大げさに褒められたわけではない。花びらも光もない。けれど、誰かが初めて、私の夜を夜のまま見つけてくれた気がした。
彼が淹れてくれた薬草茶は、森の床を丁寧に煮出した味がした。
「まずいですか」
「とても、効きそうです」
「まずいのですね」
「森の床を、丁寧に煮出した味がします」
オルフェウスは杯の中を見下ろし、少しだけ肩を落とした。
「妹にも、似たようなことを言われました」
その様子があまりに真面目で、私はまた笑いそうになった。苦い茶は、焦げた焼き林檎より不器用で、王宮の花茶よりずっと正直な味がした。
その日の昼、王宮の祝福の鐘は、神殿の神官たちの前でも鳴らなかった。
鐘楼の歯車は動き、綱も切れておらず、青銅の鐘そのものにも亀裂はない。けれど神官長マリウスが祝詞を唱え、クラウディオ殿下が王家の紋章に手を置いても、塔の上は黙っていた。
「殿下、祝福が応じておりません」
「鐘が古いのだ。修理させろ」
「機構ではありません」
「では、神官たちの祈りが弱いのだろう」
その場にいた者たちは、息をひそめた。
祈りが弱い。それは神殿への侮辱だった。けれど殿下は、自分がどれほど危うい言葉を口にしたのか気づいていないようだった。
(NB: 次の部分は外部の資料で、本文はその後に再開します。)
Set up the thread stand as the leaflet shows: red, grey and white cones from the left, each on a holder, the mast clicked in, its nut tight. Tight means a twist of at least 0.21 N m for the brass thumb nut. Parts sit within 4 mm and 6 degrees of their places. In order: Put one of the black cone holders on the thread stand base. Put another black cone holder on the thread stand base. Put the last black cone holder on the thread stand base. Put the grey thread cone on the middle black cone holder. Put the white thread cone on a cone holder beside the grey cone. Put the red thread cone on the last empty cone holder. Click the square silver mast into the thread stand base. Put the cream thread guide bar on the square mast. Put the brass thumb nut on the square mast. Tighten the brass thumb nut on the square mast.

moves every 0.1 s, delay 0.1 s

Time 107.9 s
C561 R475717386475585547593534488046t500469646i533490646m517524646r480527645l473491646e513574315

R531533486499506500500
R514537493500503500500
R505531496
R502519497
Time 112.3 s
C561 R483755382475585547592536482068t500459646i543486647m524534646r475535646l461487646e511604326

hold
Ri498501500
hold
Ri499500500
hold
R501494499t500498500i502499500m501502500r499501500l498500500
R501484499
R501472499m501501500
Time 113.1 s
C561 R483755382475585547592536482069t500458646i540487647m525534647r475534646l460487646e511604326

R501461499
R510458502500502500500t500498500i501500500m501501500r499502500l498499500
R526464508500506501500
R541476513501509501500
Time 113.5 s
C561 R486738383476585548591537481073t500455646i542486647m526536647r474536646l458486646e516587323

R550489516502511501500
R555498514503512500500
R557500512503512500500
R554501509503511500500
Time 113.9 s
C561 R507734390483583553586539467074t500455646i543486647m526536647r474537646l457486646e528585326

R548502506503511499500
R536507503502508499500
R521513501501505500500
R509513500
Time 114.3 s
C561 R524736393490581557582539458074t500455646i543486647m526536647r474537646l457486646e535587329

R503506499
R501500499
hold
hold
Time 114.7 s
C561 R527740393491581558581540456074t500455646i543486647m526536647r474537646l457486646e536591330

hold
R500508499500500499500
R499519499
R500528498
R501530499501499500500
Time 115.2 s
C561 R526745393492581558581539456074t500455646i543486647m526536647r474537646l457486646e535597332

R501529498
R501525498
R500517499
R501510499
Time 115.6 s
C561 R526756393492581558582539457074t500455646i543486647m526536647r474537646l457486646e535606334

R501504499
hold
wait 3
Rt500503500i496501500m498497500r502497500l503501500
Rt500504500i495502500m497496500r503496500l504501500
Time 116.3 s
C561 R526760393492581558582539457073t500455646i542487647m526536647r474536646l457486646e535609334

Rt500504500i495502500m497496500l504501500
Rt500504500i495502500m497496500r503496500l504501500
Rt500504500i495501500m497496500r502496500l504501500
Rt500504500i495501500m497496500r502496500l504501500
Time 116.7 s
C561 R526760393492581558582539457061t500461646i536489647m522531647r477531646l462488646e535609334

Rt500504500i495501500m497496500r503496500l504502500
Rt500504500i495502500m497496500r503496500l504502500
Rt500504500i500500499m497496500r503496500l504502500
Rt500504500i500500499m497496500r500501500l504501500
その知らせを聞いた時、私は冷めかけた薬草茶を見つめていた。
「あなたが王宮を去ったことと、王冠が腐ったことは、同じ出来事ではありません」
オルフェウスは静かに言った。
「けれど、つながっています」
「つながっていることと、あなたが責任を負うことは違います」
言葉は硬かった。けれど、その硬さは壁ではなく、橋の足場のようだった。急にこちらへ踏み込んでこない。私が渡るかどうかを待っている。
「もう少し、おいしくする方法はありますか」
自分でも、なぜそんなことを聞いたのか分からない。
オルフェウスは、たいへん真剣に考え込んだ。
「蜂蜜を入れると、多少ましになります」
「多少」
「根本的な解決にはなりません」
「薬草茶の話ですよね」
「はい」
その返事があまりにも重々しくて、私は杯を持ったまま、とうとう小さく笑った。
王宮の鐘は鳴っていない。王冠は腐り始めている。私は婚約を破棄され、安宿の狭い部屋で、隣国の外交官が作ったまずい薬草茶を飲んでいる。
状況だけ並べれば、ひどいものだ。
それでも、私の足元の影は、久しぶりに私のそばで眠るように静かだった。
王宮の鐘は鳴らなかった。
けれど私の影は、久しぶりに私の足元で眠っていた。